Active Research Project
=======================

This is an active research project. While we would like to support as many users as possible, we are constrained by available resources. Below are the system requirements, known issues as well as the API format, for developing additional visualizations and incorporating additional models to the data server.

System requirements
-------------------

* **Python 2.7** for web2py, server scripts, and other helper scripts
* **Java** for MALLET
* [Optional] NumPy 1.3, SciPy 0.7 for Gensim
* [Optional] R for Structural Topic Models

Known issues
------------

The web server is based on the web2py framework. While web2py is designed to work on Windows, Mac, and most Unix platforms, we have only tested the system on OSX. The framework will not work under Cygwin on Windows.

API format
----------

A primary goal of developing this data server is to provide a common API (application programming interface), so that multiple topic model visualizations can interact with any number of topic modeling software, and with other visualizations.

All API calls to this web server are in following format.

```
http:// [server] / [dataset] / [model] / [attribute]
```

The string `[server]` is the base portion of the URL, such as `http://localhost:8080` when running a local machine. As multiple projects can be hosted on the same server, `[dataset]` is a string `[A-Za-z0-9_]+` that uniquely identifies a project. A web-based visualization can access the content of a topic model by specifying the remaining URL `[model]/[attribute]`, such as `lda/TermTopicMatrix` and `treetm/TermTopicConstraints` to retrieve the term-topic matrix and send user-defined constraints to the server, respectively.

Credits
=======

Termite requires the use of the following software. We thank their respective authors for developing and distributing these tools.

* [MALLET (MAchine Learning for LanguagE Toolkit)](http://mallet.cs.umass.edu) by Andrew McCallum, et al.
* [Interactive Topic Modeling](http://www.cs.umd.edu/~ynhu) by Yuening Hu, et al.
* Structural Topic Models by Margaret Roberts, et al.
* [Stanford Topic Modeling Toolbox](http://nlp.stanford.edu/downloads/tmt/tmt-0.4) by Daniel Ramage
* [Gensim](http://radimrehurek.com/gensim) by Radim Řehůřek
* [The web2py Web Framework](http://web2py.com) by Massimo Di Pierro, et al.
* [Font Awesome](http://fontawesome.io) by Dave Gandy

License
-------

Copyright (c) 2013, Leland Stanford Junior University
Copyright (c) 2014, University of Washington
All rights reserved.

Redistribution and use in source and binary forms, with or without
modification, are permitted provided that the following conditions are met:
* Redistributions of source code must retain the above copyright
notice, this list of conditions and the following disclaimer.
* Redistributions in binary form must reproduce the above copyright
notice, this list of conditions and the following disclaimer in the
documentation and/or other materials provided with the distribution.
* Neither the name of the nor the
names of its contributors may be used to endorse or promote products
derived from this software without specific prior written permission.

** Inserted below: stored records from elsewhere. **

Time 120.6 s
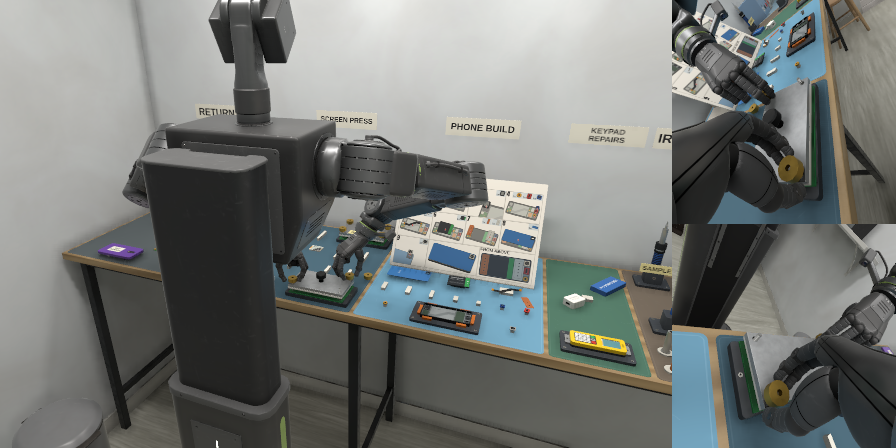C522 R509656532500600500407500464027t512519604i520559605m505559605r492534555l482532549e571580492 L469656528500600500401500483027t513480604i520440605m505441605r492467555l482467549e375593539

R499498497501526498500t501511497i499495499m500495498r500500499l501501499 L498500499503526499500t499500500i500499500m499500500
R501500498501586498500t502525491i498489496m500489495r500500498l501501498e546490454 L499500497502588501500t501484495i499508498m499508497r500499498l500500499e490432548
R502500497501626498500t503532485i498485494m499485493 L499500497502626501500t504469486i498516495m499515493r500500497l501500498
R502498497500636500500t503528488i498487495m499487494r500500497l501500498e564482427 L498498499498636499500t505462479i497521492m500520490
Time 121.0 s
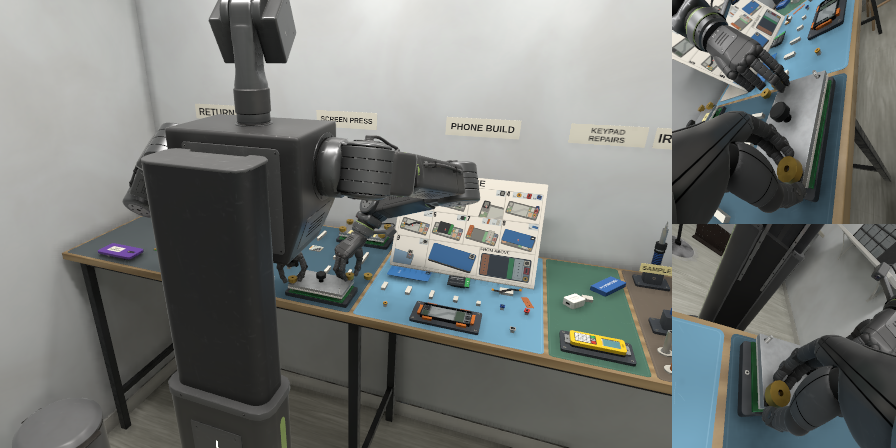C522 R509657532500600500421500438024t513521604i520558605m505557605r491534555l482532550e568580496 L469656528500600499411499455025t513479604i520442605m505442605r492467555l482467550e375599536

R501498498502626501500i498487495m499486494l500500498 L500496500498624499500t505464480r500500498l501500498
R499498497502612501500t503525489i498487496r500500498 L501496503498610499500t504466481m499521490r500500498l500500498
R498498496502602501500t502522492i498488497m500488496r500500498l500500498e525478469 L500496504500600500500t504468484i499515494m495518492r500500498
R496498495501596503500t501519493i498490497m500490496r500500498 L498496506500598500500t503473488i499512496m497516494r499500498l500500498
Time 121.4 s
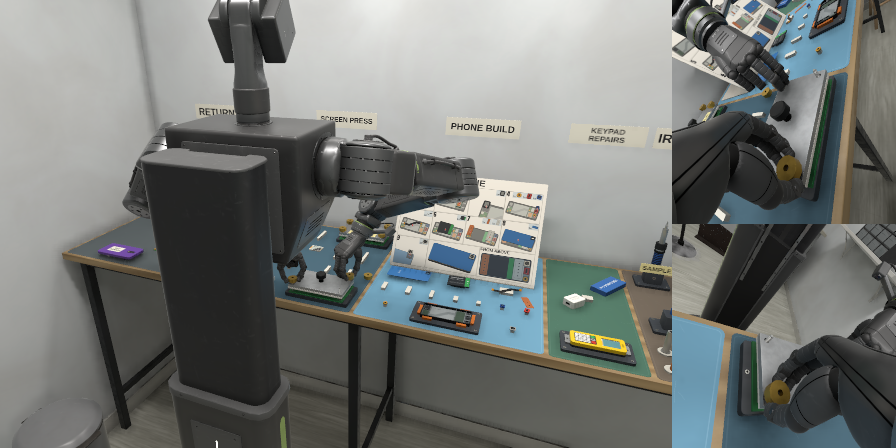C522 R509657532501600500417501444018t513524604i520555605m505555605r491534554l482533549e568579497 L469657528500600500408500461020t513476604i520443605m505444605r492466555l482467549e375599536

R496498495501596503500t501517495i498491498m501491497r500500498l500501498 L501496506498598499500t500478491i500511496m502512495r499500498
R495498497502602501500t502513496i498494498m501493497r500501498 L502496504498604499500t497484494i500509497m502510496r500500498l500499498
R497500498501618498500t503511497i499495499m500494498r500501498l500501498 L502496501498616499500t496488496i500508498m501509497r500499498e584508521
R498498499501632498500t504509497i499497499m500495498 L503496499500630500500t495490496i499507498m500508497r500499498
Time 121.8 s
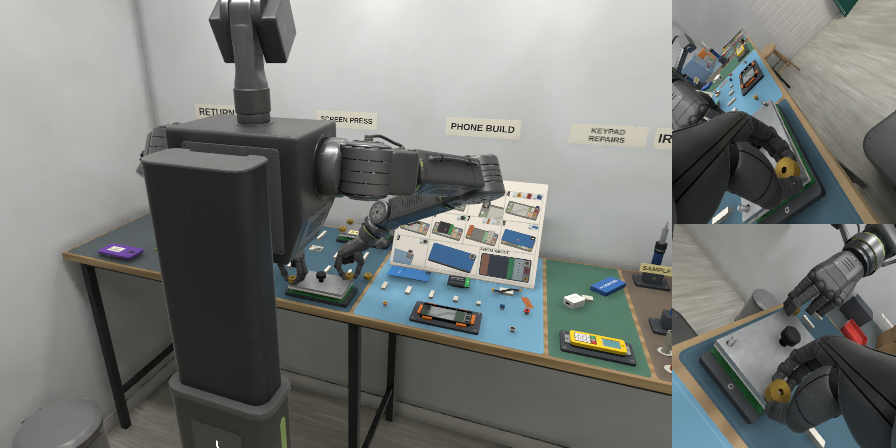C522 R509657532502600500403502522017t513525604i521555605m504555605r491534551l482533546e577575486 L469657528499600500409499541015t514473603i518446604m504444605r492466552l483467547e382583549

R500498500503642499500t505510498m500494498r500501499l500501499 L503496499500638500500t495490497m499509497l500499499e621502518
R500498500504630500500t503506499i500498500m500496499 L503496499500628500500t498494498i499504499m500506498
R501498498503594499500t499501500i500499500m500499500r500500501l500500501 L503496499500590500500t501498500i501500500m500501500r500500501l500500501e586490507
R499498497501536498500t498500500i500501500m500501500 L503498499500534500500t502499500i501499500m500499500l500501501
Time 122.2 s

THIS SOFTWARE IS PROVIDED BY THE COPYRIGHT HOLDERS AND CONTRIBUTORS "AS IS" AND
ANY EXPRESS OR IMPLIED WARRANTIES, INCLUDING, BUT NOT LIMITED TO, THE IMPLIED
WARRANTIES OF MERCHANTABILITY AND FITNESS FOR A PARTICULAR PURPOSE ARE
DISCLAIMED. IN NO EVENT SHALL BE LIABLE FOR ANY
DIRECT, INDIRECT, INCIDENTAL, SPECIAL, EXEMPLARY, OR CONSEQUENTIAL DAMAGES
(INCLUDING, BUT NOT LIMITED TO, PROCUREMENT OF SUBSTITUTE GOODS OR SERVICES;
LOSS OF USE, DATA, OR PROFITS; OR BUSINESS INTERRUPTION) HOWEVER CAUSED AND
ON ANY THEORY OF LIABILITY, WHETHER IN CONTRACT, STRICT LIABILITY, OR TORT
(INCLUDING NEGLIGENCE OR OTHERWISE) ARISING IN ANY WAY OUT OF THE USE OF THIS
SOFTWARE, EVEN IF ADVISED OF THE POSSIBILITY OF SUCH DAMAGE.